Pigot sonrió sin contestar.

-Lo podemos todo en la oficina. Somos dueños de vidas y bienes. Hacemos lo que se nos antoja. Manejamos a placer los fondos del Sistema sin que nadie se atreva a preguntarnos lo más baladí. Tenemos toda la mejor tecnología, sin restricciones. Nos protegemos, y… usted sabe… Todo esto sin que casi nadie sepa.

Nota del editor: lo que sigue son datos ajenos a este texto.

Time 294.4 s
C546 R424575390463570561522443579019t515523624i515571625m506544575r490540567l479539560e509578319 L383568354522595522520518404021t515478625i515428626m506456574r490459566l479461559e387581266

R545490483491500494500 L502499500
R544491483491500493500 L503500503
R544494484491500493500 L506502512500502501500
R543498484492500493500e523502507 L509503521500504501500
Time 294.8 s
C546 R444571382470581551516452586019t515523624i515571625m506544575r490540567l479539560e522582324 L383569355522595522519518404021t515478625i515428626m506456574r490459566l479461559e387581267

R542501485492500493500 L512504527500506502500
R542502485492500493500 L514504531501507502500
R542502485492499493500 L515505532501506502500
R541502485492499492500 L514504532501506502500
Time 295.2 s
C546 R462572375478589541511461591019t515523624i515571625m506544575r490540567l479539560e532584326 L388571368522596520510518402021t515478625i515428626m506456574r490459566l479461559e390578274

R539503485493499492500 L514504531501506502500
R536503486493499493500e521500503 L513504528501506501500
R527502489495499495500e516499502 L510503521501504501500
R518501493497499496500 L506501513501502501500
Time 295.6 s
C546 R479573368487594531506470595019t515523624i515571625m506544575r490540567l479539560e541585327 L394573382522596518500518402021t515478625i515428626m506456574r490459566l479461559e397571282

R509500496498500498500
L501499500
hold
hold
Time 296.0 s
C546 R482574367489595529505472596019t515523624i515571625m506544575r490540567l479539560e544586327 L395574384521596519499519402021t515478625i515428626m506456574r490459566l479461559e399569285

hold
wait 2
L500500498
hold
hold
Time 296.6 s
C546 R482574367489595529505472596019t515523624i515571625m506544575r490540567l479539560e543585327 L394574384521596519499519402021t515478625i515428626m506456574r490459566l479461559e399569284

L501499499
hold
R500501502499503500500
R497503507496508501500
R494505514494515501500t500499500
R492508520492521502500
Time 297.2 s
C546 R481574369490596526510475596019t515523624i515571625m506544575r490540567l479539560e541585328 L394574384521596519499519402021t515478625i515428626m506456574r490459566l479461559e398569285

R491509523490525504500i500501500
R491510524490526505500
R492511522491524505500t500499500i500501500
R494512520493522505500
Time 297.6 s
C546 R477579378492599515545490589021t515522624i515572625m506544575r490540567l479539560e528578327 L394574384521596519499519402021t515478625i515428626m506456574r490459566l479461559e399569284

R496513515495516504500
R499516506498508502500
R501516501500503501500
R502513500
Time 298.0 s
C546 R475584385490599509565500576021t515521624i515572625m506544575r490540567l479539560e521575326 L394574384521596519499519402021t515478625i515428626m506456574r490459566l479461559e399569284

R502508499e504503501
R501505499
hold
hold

Y si alguien lo contara en público, el público se negaría a creerlo… Nos creerían a nosotros. Siempre ha sido así…

-Claro. Claro que lo sé -dijo el doctor sonriendo. Lentamente le colocó el capuchón a la lapicera. Agregó sin mirar al otro: -Al fin, creo que usted no necesitará más de mis servicios. Tal vez.

-No lo sé ahora. Después de todo, no habrá creído en todo lo que le conté. ¿O sí?

-Oh, señor Procardus, por supuesto que no.

-Por supuesto, sé que usted no creería… Nadie lo creería.

Hay ciertas razones, ¿no?

-Sí, sí, las hay. Creo que al fin solamente necesitaba hablar con alguien. He estado algo solo, demasiado tiempo solo quizás.

El apretón de manos duró más de lo habitual y, en ese momento, el doctor Pigot se sintió extraordinariamente tranquilo. Pero, al retirarse el coronel, lo poseyó una extraña inquietud que devino en chuchos de frío. Vomitó en el baño a oscuras. Llamó a la señora Meimi y le dijo que no atendería más aquel día. Se tiró en el diván y demoró un buen rato en calmarse, cubriéndose los ojos con el antebrazo. Dormitó, al fin, un tiempo indefinido, hasta que sintió que una mano le acariciaba el estómago. Era una mano suave y cálida, de uñas cuidadas y armoniosas.

-¿Qué hora es?

-No son las cinco aun… Tenemos hasta las seis… ¿Te ocurre algo?

-Hoy no, hoy no -dijo el doctor y la apartó con el antebrazo.